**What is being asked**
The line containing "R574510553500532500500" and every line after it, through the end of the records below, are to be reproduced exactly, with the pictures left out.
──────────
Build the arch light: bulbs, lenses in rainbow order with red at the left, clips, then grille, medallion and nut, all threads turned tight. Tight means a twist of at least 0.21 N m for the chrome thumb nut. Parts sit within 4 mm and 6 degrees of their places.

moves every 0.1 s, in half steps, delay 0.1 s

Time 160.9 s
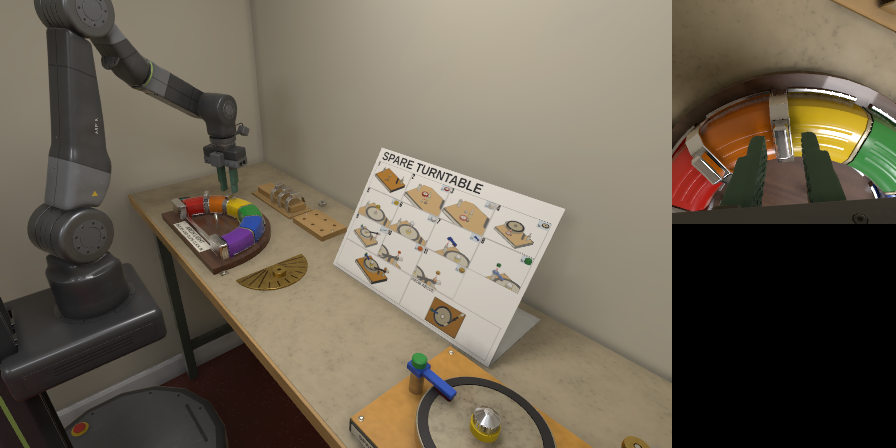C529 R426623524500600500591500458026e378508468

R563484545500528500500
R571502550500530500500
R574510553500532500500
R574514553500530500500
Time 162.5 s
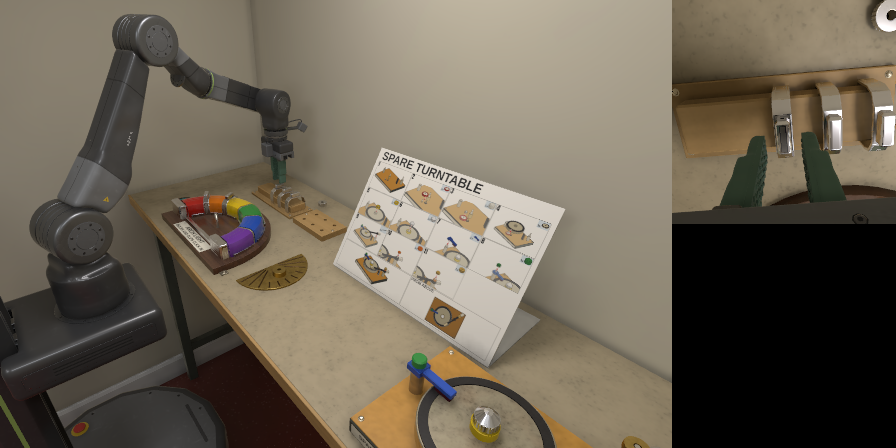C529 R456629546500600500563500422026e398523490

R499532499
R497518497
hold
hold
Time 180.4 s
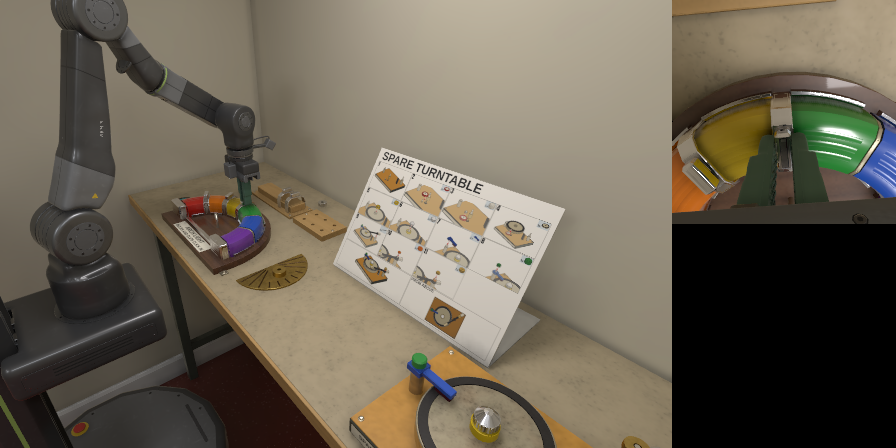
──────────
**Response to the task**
R574510553500532500500
R574514553500530500500
Time 162.5 s
C529 R456629546500600500563500422026e398523490

R499532499
R497518497
hold
hold
Time 180.4 s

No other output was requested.